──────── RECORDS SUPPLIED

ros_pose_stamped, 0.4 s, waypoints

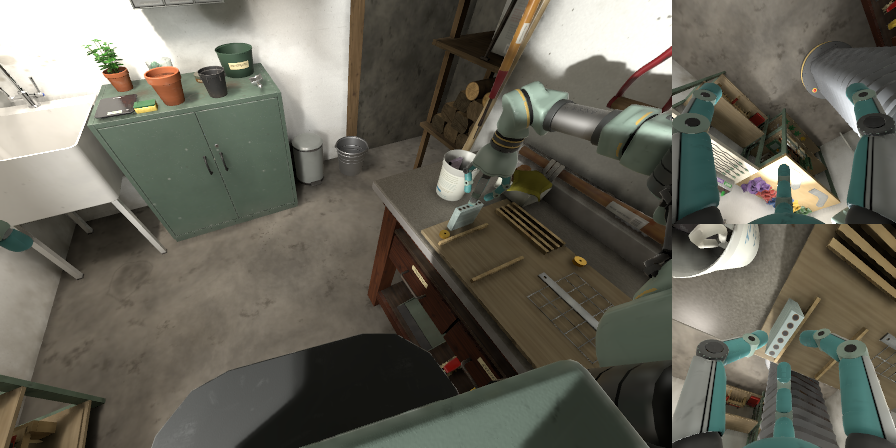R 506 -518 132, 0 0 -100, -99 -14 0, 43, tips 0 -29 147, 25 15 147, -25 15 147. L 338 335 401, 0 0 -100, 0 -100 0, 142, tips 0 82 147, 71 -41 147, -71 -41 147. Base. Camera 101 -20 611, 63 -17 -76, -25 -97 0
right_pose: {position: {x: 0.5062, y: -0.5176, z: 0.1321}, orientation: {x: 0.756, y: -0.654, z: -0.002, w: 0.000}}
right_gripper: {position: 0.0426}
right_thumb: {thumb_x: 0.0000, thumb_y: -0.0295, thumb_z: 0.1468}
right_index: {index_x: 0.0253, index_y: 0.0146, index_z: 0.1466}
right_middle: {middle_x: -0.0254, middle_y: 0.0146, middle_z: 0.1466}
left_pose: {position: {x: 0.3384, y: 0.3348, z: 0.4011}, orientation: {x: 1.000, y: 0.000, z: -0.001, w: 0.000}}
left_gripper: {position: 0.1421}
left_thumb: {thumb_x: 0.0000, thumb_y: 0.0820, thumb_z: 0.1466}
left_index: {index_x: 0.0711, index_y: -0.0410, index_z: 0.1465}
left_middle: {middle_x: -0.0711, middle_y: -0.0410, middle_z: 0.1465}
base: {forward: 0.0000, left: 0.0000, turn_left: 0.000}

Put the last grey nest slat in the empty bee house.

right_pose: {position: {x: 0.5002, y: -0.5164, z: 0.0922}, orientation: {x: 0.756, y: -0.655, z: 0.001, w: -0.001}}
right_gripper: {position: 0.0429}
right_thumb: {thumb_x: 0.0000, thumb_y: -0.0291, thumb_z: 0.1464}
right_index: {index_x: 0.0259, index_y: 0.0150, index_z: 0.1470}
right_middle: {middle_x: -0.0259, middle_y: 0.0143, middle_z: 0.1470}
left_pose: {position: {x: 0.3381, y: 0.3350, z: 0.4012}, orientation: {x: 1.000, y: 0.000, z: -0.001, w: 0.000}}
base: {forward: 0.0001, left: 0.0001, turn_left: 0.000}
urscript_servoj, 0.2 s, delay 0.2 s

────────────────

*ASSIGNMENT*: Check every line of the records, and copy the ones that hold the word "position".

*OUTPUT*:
right_pose: {position: {x: 0.5062, y: -0.5176, z: 0.1321}, orientation: {x: 0.756, y: -0.654, z: -0.002, w: 0.000}}
right_gripper: {position: 0.0426}
left_pose: {position: {x: 0.3384, y: 0.3348, z: 0.4011}, orientation: {x: 1.000, y: 0.000, z: -0.001, w: 0.000}}
left_gripper: {position: 0.1421}
right_pose: {position: {x: 0.5002, y: -0.5164, z: 0.0922}, orientation: {x: 0.756, y: -0.655, z: 0.001, w: -0.001}}
right_gripper: {position: 0.0429}
left_pose: {position: {x: 0.3381, y: 0.3350, z: 0.4012}, orientation: {x: 1.000, y: 0.000, z: -0.001, w: 0.000}}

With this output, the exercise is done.